What running in the heat can feel like.

My running club met recently at the house of one of our members, instead of our usual location by one of the canal paths. A few times over the summer we do this, in order to go on a run, and then return for breakfast and a swim.

The official start time was 5:00 a.m., but a few of us started at 4:00. Yes, that means dragging ourselves out of bed in the early 3’s—insanity. And this time of year, adding insult to that injury, it was already 92 degrees, and sticky, when we started! Dry heat? When I came back to the house after my run, several of us were standing outside, hoping to dry off a bit before going inside—it wasn’t happening. We were just staying hot and sticky. Welcome to summer training.

On my recent trip to Alaska to run a marathon (oh, and to see one of my daughters), I was frequently asked if Arizonans just avoid running in the summer months. I told them “no,” because there are so many great fall marathons in the Southwest we are preparing to run (St. George, Mt. Lemmon, California International, St. Charleston, Big Cottonwood, etc.). So, we continue to run, even in June, July, and August.

Then they ask now hot it is when I train. My answer—usually between 72 and 75 degrees. In Arizona? Yes: During the hottest months, I head inside for most of my weekday runs, where my gym provides AC, water, bathrooms, and even television. Still, I do usually go outside with the club on Saturday for the longest run of the week. I have many running friends who cannot stand treadmills, and do choose to forego summer training and those fall marathons. Others brave the heat on all their runs, but usually in the morning (when it is still in the mere 90s).

Even though I do often head to the gym, for a more comfortable running experience, I have a relatively high tolerance for the heat. I even thought about taking on the Death Valley Marathon, which is known for its shoe-melting temperatures (really). But, last summer I took a 6 mile run around Tempe Town Lake, in the middle of the afternoon, with my friend Win Koerper. The air temperature was 116 (F). Because we were on asphalt, the temperature for us could have been even 10 degrees (F) higher. I honestly felt the soles of my running shoes turning tacky during the run.

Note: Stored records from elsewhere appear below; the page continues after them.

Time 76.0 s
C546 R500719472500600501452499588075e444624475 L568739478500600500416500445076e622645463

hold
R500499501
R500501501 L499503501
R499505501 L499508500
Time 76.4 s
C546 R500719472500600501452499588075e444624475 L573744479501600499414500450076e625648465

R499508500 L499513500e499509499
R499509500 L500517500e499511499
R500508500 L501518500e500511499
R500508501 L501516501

We survived it, but I scratched Death Valley off my list!

There are definitely drawbacks to exercising in the heat. First, it does slow you down. The sports scientists have tested this enough to know it isn’t just psychological. Essentially, for a runner, there is about a 3% drop in pace for every 10 degrees Fahrenheit. If I run a marathon in 3 hours and 30 minutes at 50 degrees, I would come in at about 3 hours and 50 minutes, if the marathon temperature were 80 degrees instead—20 minutes slower.  It is simply going to take more effort to maintain the same speed, translating into slower times. But, if you train in the heat, and then run a cool temperature marathon, you are going to gain speed at equal effort, improving the pace, sometimes considerably.  I have felt this benefit a number of times. I assume other workout routines would have an equivalent challenge/benefit outcome.

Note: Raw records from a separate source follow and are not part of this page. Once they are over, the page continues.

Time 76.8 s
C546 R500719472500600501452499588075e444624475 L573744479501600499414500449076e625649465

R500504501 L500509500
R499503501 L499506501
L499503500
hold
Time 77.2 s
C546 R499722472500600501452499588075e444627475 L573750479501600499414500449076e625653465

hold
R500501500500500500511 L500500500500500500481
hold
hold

Of course, hydration is more important than ever during summer workouts. Or is it? The myths, misconceptions, and anecdotal conclusions around how much to drink during exercise, and the consequences of getting it wrong, are ubiquitous and confusing (and probably merit their own post). I have seen a good number of studies that shed doubt on many of our conceptions about hydration (overstating the emergency). Professor Timothy Noakes, of Cape Town University likely the most active challenger of hydration myths. For example, he has shown that it is a myth that your “before and after” workout weight is nearly a direct reflection of how much water you lost. A lot of that weight is actually carbohydrate loss! Yep. Science. However, you can still lose a several pounds just in water on a long summer run. My total weight swing on a long summer run is about 5 pounds—and I am not very big. So, I still try to drink a lot of water.

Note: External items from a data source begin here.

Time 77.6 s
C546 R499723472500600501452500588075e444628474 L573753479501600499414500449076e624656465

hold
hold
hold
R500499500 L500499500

But why go through the trouble of training through the summer? It is true that I also enjoy the winter and spring events that do not require me to train in the summer. But, because I still plan to eat, stress, work, have a heart beat, and age, through the summer, I need a reason to exercise. In other words, the rest of my life, and my physiology, does not care that it is summer in Arizona. So, running in the 90s, in the early morning, in the dark, or on a treadmill, is just part of the plan. Those fall marathons are coming.